Salah satu aksesi pamelo yang memiliki keunggulan dibandingkan aksesi pamelo yang telah dilepas tersebut adalah ‘Jawa 1’. Buah aksesi ini tetap berkualitas baik setelah disimpan selama 8 minggu, rasanya enak, manis, agak asam, aromanya harum, tingkat kegetiran rendah, warna jusnya merah dan tergolong tidak berbiji. Oleh karena itu diperlukan upaya untuk mengembangkan aksesi ini menjadi kultivar unggul hortikultura. Selain itu dengan sifat unggulnya diharapkan ‘Jawa 1’ dapat meningkatkan minat masyarakat terhadap buah pamelo, sehingga dapat meningkatkan pendapatan petani pamelo, khususnya di Kabupaten Magetan.

Langkah-langkah yang perlu dilakukan dalam mengembangkan ‘Jawa 1’ menjadi kultivar unggul hortikultura adalah dengan menyediakan benih bermutu, yang benar (true to type), tersedia dalam jumlah cukup dan berkesinambungan. Benih bermutu dari varietas unggul merupakan salah satu sarana hortikultura (Undang-undang Nomor 13 Tahun 2010 tentang Hortikultura Pasal 32 Ayat 1), dan ‘Jawa 1’ adalah aksesi asli Indonesia yang prospek penggunaannya lebih diutamakan dibanding aksesi introduksi (UU No. 13 Tahun 2010 tentang Hortikultura Pasal 33 Ayat 1).
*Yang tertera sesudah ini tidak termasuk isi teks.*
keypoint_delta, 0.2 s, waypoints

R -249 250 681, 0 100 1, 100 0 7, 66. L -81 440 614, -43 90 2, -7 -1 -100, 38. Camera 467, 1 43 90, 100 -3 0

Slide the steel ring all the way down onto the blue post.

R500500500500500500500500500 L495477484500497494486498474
Penyediaan benih bermutu dalam jumlah besar dapat dilakukan dengan pembiakan vegetatif konvensional, seperti cangkok, sambung dan menempel (okulasi). Pada masa mendatang jika teknik kultur jaringan memungkinkan dapat digunakan untuk perbanyakan masal dan berkesinambungan, namun hal ini memerlukan sosialisasi pada petani. Selama ini petani pamelo di Magetan, Kudus

dan Pati lebih menyukai menggunakan bibit asal cangkok. Petani perlu diyakinkan bahwa bibit hasil perbanyakan klonal dengan penyambungan, okulasi dan kultur jaringan dapat berproduksi baik dan terjaga kebenaran varietasnya.
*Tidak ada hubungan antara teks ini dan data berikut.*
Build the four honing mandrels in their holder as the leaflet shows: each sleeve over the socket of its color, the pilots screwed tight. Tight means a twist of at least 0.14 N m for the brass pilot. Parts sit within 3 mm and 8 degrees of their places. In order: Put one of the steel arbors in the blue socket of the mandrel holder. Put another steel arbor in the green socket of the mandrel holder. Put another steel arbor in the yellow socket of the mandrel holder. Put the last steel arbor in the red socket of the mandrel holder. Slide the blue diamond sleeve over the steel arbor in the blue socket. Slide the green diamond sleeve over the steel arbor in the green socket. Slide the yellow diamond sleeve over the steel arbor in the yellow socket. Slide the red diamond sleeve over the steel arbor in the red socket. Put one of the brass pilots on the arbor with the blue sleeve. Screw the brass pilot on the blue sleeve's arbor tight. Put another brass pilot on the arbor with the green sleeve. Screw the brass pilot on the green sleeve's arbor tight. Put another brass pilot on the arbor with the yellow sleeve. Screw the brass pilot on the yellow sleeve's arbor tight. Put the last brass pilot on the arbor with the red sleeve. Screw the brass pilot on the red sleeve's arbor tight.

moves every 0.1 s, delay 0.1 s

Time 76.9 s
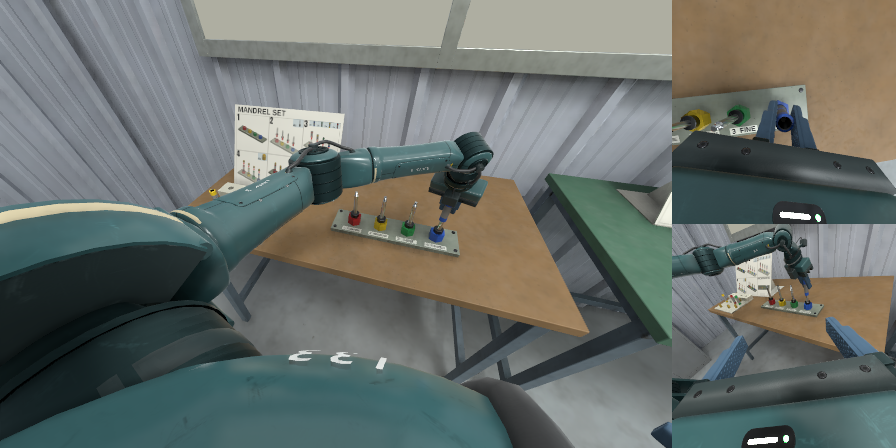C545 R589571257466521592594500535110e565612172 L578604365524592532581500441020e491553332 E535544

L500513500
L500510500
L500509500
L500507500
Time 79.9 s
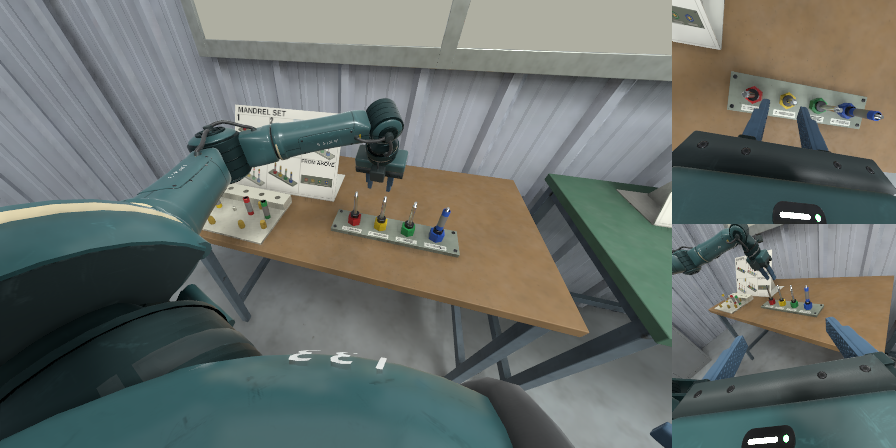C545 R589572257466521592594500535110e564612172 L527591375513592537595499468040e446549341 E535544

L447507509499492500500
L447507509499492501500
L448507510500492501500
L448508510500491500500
Dalam Peraturan Menteri Pertanian Nomor: 38/Permentan/Ot.140/7/2011, disebutkan bahwa untuk pendataan varietas dalam rangka pengawasan peredaran benih, perlu dilakukan pendaftaran varietas (Pasal 8 Ayat 1). Selanjutnya dalam Pasal 9 dijelaskan, bahwa varietas hasil pemuliaan atau varietas lokal yang didaftarkan harus memenuhi persyaratan yang meliputi: a. memiliki deskripsi varietas sesuai dengan standar yang ditetapkan oleh Direktur Jenderal Hortikultura, b. belum pernah didaftarkan untuk peredaran, c. memiliki keunggulan tertentu sebagaimana diakui oleh penyelenggara pemuliaan atau pemilik calon varietas/kuasanya seperti yang tercantum pada deskripsi, d. nama varietas dalam deskripsi pada huruf a mengikuti penamaan yang diatur dalam peraturan perundang-undangan di bidang perlindungan varietas tanaman. Berdasarkan Peraturan Menteri Pertanian tersebut, maka ‘Jawa 1’ memenuhi syarat untuk didaftarkan sebagai varietas unggul hortikultura. ‘Jawa 1’ telah dikarakterisasi dan dievaluasi, dan secara morfologi (Tabel 2, 3, 4 dan 5), biokimia (Gambar 9) dan molekuler (Gambar 12) dapat dibedakan dari varietas pamelo yang telah dilepas (‘Nambangan’, ‘Sri Nyonya’, ‘Magetan’, ‘Bageng Taji’ dan ‘Cikoneng ST’).

Pendaftaran varietas dapat dilakukan oleh penyelenggara pemuliaan atau pemilik calon verietas/kuasanya, baik perorangan, badan hukum, instansi pemerintah dan/atau pemerintah daerah (Peraturan Menteri Pertanian Nomor: 38/Permentan/Ot.140/7/2011 Bab III Pasal 8 Ayat 3). Dalam hal ini pemulia tanaman berperan menyediakan informasi mengenai karakter calon varietas yang diajukan. Sementara instansi pemerintah (Dinas Pertanian atau pemerintah daerah) menyediakan dukungan berupa dana bagi keperluan penyediaan bibit yang memenuhi standar mutu minimal, dan dana untuk pengujian keunggulan dan kebenaran varietas.